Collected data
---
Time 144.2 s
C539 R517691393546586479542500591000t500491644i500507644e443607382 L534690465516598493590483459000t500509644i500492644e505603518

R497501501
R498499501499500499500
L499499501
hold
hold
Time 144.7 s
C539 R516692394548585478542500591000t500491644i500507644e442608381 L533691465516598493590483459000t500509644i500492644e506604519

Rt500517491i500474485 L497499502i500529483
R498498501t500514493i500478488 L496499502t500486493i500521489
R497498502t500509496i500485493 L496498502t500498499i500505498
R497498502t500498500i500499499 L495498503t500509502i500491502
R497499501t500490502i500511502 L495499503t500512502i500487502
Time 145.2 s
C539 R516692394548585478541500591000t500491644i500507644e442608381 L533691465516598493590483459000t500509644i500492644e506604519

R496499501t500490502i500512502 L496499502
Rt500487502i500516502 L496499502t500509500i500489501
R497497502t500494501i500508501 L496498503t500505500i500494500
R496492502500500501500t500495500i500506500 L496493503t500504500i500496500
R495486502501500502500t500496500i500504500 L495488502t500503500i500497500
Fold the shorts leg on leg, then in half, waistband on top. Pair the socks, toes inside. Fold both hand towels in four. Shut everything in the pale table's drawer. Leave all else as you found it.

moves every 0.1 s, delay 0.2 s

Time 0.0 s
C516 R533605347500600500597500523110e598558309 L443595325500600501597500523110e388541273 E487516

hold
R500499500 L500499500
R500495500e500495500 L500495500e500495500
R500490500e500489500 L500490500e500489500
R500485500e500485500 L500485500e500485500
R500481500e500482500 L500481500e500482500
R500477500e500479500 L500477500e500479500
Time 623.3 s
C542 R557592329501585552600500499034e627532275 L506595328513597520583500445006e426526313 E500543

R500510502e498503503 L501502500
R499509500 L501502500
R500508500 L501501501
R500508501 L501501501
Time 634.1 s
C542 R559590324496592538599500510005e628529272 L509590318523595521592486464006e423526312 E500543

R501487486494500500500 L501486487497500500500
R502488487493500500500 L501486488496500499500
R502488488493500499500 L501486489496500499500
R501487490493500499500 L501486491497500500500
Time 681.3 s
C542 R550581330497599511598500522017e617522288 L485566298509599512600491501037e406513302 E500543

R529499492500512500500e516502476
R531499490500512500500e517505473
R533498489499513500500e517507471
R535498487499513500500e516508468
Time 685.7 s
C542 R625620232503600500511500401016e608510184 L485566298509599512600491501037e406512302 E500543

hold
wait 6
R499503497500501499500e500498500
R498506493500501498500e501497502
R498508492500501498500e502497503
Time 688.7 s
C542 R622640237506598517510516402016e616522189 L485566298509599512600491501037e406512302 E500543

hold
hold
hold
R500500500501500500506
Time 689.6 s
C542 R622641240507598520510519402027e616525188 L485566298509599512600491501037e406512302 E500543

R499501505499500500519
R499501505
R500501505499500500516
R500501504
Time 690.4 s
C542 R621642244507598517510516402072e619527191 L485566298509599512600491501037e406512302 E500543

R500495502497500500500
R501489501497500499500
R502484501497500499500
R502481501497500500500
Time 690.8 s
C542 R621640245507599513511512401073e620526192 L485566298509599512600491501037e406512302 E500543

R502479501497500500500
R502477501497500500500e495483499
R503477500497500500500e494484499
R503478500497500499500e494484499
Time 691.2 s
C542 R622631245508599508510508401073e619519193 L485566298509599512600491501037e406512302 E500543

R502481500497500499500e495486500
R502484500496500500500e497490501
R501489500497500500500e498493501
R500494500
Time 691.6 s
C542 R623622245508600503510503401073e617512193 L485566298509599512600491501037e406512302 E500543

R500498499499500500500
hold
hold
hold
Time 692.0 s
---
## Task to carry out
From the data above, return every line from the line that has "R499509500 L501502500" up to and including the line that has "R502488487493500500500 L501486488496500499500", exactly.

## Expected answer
R499509500 L501502500
R500508500 L501501501
R500508501 L501501501
Time 634.1 s
C542 R559590324496592538599500510005e628529272 L509590318523595521592486464006e423526312 E500543

R501487486494500500500 L501486487497500500500
R502488487493500500500 L501486488496500499500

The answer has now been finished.